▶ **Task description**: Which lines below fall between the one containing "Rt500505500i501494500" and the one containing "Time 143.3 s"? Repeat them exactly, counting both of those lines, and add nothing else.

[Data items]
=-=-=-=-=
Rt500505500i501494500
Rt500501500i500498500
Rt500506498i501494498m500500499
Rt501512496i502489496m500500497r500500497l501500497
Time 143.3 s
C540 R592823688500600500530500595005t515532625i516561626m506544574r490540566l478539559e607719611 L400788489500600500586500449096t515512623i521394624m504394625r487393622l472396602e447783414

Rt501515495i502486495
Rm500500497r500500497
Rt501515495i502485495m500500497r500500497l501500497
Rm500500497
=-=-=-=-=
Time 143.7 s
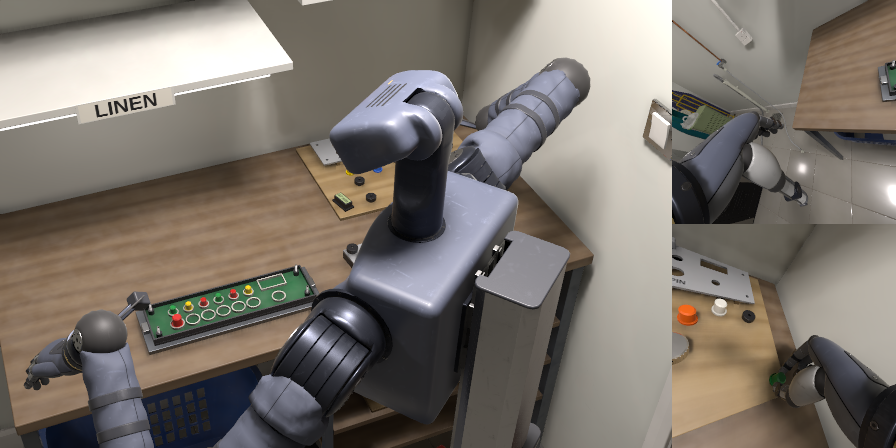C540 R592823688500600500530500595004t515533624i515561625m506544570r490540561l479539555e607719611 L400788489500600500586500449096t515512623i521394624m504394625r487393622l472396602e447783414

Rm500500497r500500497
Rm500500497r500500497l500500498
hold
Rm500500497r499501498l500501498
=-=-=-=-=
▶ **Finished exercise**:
Rt500505500i501494500
Rt500501500i500498500
Rt500506498i501494498m500500499
Rt501512496i502489496m500500497r500500497l501500497
Time 143.3 s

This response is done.